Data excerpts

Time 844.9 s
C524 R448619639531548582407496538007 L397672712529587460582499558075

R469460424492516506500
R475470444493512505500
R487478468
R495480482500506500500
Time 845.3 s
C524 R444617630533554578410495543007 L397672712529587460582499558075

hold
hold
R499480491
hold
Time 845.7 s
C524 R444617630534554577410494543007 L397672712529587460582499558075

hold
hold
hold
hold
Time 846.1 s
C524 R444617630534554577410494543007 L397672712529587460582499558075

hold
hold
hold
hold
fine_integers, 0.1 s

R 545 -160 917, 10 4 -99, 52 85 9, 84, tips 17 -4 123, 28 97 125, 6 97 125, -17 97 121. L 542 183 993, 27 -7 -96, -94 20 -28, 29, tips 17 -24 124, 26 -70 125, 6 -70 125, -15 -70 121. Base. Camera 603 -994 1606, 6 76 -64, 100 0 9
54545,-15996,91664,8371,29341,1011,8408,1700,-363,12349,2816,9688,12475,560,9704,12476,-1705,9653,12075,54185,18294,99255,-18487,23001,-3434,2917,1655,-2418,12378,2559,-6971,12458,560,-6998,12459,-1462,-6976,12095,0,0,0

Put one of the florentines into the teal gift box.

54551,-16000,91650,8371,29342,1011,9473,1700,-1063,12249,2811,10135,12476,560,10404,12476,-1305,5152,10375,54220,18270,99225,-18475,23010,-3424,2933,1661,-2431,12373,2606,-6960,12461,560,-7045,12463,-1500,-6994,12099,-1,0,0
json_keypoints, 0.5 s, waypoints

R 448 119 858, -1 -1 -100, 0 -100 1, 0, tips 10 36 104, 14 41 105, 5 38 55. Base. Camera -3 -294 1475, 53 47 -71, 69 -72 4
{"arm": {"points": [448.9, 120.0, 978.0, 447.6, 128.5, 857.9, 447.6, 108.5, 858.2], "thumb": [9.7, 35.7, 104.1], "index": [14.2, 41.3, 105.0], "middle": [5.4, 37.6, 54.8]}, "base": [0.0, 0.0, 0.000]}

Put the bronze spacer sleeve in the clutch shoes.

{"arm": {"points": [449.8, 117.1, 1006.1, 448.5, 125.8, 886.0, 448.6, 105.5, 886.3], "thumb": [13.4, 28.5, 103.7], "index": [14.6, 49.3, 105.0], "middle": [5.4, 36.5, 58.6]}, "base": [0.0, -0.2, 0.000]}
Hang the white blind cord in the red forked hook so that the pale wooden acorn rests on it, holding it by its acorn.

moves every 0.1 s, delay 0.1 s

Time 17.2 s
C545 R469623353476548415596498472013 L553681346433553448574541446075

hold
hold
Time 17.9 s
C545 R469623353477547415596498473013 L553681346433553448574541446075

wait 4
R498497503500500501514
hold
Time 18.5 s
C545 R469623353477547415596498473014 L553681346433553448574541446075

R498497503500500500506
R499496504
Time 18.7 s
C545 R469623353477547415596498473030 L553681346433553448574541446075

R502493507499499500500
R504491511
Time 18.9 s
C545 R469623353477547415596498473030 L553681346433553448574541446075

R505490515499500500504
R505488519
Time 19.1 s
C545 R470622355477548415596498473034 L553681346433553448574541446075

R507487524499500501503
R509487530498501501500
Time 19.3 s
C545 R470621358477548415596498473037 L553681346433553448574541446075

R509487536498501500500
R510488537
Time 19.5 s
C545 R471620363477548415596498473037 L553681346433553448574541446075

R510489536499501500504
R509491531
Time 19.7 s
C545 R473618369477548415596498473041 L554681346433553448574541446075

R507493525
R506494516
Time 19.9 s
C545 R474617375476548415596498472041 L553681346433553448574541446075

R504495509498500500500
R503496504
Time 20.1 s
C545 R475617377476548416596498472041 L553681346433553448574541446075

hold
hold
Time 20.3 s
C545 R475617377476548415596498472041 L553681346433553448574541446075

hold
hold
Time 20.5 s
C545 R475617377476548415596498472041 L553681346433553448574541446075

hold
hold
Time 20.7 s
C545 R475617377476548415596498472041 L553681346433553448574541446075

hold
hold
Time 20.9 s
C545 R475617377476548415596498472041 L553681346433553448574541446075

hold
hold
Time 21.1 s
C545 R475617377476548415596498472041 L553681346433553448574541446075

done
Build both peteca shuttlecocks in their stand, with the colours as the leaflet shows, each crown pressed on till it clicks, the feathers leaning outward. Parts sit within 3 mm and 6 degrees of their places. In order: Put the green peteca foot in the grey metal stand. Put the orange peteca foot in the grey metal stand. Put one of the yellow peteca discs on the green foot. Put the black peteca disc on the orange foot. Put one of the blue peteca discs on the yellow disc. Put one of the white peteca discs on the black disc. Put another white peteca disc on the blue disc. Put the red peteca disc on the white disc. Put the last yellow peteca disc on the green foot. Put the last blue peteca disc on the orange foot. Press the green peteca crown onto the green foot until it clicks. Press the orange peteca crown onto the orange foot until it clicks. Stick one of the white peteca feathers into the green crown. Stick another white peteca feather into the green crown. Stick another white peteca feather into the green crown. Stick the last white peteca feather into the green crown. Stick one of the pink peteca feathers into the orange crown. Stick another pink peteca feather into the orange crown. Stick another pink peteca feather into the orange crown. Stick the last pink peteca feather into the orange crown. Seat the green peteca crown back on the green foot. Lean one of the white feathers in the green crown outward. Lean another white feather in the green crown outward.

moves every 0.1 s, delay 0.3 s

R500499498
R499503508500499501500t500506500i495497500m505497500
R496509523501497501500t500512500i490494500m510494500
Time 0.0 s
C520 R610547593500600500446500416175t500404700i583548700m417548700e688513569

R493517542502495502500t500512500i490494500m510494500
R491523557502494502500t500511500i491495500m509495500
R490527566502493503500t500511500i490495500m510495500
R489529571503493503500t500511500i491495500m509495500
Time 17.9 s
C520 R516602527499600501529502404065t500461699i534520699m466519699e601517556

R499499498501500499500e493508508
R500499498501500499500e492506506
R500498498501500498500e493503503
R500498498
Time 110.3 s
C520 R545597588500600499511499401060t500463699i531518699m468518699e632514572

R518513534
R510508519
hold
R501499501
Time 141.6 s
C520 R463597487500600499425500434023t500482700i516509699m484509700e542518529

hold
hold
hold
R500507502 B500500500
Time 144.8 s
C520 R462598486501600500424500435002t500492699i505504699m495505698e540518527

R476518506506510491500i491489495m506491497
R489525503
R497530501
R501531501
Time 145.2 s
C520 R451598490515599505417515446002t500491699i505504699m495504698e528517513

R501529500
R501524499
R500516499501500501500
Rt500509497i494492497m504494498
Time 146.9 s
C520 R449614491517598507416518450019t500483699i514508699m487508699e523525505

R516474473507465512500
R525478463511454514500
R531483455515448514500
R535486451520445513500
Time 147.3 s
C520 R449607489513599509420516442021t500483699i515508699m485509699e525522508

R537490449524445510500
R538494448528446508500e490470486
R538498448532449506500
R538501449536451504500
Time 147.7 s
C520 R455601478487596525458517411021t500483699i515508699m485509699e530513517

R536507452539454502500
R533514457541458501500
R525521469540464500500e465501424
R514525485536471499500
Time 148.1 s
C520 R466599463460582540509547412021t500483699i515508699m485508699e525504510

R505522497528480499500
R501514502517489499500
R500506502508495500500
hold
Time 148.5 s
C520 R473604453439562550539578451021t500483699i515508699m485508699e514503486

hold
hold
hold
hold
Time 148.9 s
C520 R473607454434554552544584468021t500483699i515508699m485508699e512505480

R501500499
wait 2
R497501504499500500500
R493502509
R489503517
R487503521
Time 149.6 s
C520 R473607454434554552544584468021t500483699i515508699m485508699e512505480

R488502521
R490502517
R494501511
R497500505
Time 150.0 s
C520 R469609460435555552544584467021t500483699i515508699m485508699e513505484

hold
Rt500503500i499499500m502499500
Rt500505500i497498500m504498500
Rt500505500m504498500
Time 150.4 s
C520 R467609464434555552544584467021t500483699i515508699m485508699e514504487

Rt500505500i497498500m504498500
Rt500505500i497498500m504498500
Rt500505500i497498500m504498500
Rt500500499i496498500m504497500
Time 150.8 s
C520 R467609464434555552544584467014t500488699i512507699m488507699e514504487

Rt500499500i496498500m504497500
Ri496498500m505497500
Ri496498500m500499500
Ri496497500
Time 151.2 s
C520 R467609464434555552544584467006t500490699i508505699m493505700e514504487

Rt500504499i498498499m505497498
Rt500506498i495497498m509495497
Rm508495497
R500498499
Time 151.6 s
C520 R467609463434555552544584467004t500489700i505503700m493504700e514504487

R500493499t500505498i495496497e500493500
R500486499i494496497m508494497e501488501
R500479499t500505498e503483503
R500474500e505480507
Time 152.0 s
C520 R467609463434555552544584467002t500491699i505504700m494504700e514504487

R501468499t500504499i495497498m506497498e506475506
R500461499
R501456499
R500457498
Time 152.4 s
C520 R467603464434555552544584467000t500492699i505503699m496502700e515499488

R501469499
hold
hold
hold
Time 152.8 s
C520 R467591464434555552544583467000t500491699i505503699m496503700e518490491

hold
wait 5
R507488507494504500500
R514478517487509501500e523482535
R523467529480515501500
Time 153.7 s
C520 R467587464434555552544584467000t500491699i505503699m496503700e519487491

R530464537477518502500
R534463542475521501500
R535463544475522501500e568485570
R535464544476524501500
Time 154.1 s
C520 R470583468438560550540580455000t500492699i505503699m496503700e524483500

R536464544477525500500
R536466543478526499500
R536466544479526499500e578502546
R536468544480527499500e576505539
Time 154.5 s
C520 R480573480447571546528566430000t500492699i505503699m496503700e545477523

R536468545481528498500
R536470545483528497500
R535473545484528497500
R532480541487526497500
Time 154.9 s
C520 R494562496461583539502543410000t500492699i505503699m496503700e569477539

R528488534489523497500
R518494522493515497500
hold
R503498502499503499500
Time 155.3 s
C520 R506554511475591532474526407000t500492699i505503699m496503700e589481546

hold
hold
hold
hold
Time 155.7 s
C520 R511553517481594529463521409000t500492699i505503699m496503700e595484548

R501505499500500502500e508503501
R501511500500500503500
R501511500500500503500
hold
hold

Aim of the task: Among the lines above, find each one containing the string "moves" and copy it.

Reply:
moves every 0.1 s, delay 0.1 s
moves every 0.1 s, delay 0.3 s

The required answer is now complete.